The performance of the method was evaluated on the same wire target as described in the previous section. On simulated data, we also compared the gap compensation method with the equivalent fully populated aperture (i.e. an array of 465 elements with no gaps).

Aberration correction with the SVD beamformer

The use of global plane waves with the array assembly has the benefit of allowing implementation of available aberration correction methods like the SVD beamformer40. Its implementation yields both an optimized image and a local estimation of the aberrations while filtering out low coherence signals.

Briefly, from an acquisition of N PWs, the method relies on optimizing coherence from the so-called Ultrafast Compound Matrix R containing N beamformed images (one for each angle) of Nx × Nz pixels. Isoplanatic patches are defined within the imaged field-of-view and SVD is performed on each patch. From the first singular vector, the rephased patch can directly be obtained. The final corrected image is computed after repeating the process by moving the patch over the entire image and assembling the corrected patches. A detailed analysis of the method can be found in40.

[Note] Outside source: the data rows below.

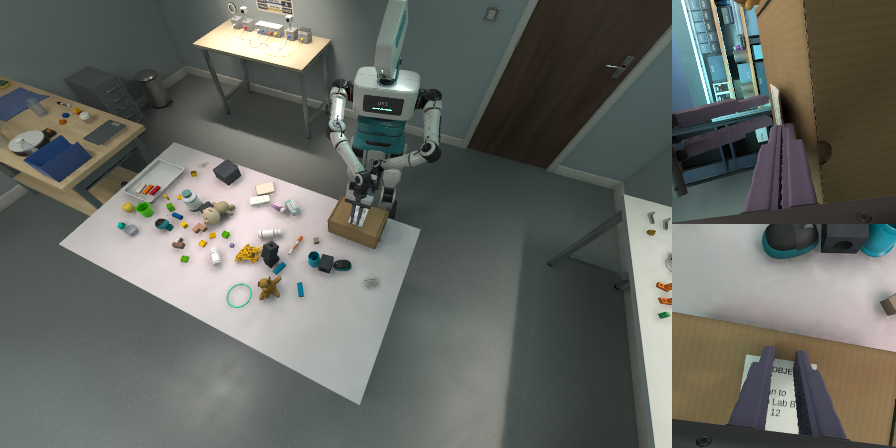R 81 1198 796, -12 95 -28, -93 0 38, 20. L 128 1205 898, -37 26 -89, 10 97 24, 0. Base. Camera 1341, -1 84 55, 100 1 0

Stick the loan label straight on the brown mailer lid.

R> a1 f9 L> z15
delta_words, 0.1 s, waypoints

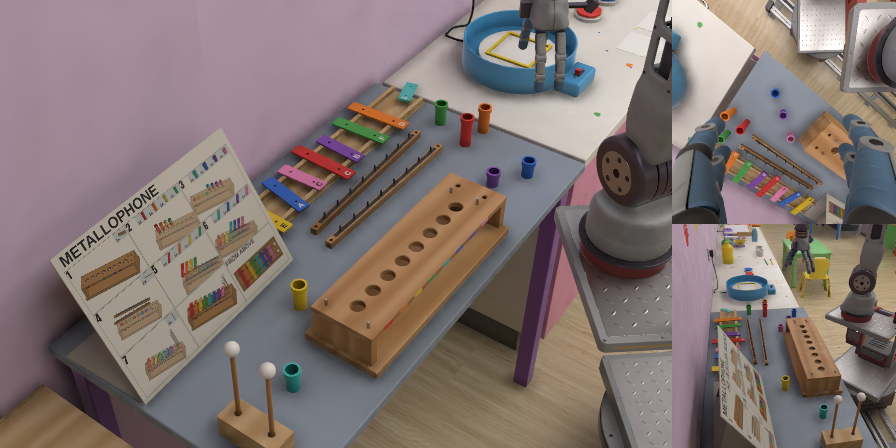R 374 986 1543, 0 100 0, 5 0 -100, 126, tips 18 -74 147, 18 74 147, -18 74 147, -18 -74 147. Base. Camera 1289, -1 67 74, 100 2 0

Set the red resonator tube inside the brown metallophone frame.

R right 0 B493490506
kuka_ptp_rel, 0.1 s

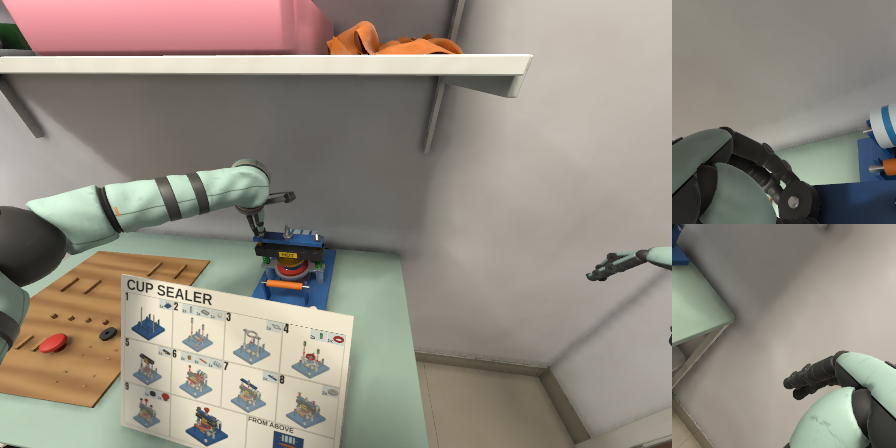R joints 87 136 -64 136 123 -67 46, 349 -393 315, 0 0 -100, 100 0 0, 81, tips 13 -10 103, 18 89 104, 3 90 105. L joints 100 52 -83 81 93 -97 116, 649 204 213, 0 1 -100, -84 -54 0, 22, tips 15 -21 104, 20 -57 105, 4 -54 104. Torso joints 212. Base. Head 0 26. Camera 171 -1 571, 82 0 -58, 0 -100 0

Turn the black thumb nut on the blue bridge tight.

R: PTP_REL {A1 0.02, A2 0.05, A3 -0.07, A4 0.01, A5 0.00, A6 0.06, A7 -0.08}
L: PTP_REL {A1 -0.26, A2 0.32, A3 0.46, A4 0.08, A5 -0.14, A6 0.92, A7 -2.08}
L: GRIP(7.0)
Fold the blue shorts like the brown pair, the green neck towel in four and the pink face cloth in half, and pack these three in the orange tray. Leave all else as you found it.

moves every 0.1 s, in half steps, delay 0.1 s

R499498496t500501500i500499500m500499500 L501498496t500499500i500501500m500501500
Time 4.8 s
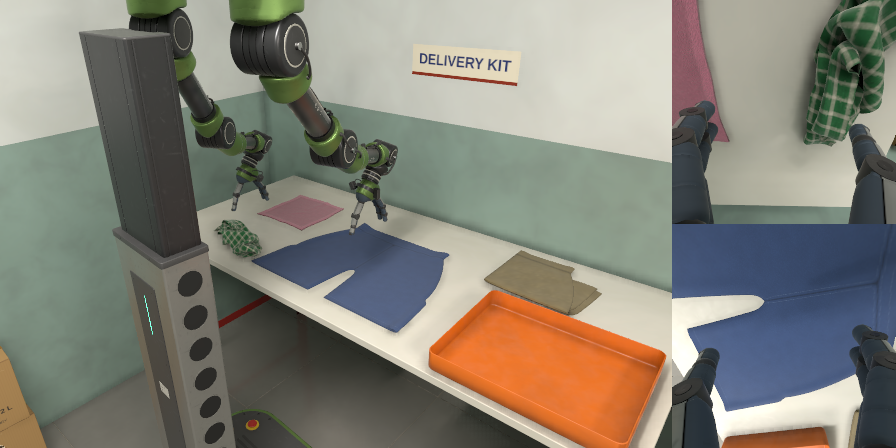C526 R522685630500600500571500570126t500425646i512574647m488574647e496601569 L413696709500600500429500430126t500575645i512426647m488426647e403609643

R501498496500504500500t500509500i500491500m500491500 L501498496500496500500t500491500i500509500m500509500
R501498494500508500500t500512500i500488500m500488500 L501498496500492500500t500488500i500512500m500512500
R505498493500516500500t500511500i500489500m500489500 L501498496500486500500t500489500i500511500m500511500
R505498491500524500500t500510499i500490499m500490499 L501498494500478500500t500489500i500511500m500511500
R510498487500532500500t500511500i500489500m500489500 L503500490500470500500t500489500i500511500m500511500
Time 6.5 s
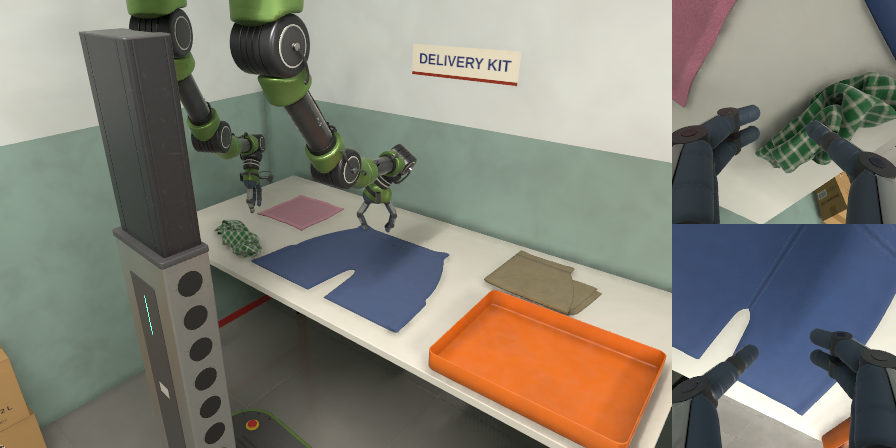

Aberration correction was first tested in silico on experimental data acquired on the calibrated phantom (model 040GSE, CIRS). A random numerical phase screen was applied on the radio-frequency dataset to degrade the quality of the delay-and-sum beamformed image. An experimental aberration was then introduced by replacing the trapezoidal agar/glycerol standoff (1540 m/s) with a water/ethanol solution (35/65 volume ratio) with a speed-of-sound of 1450 m/s55. The SVD beamformer was applied on the Ultrafast Compound Matrix for all datasets using a uniform patch size of 40λ × 40λ (15.4 × 15.4 mm2).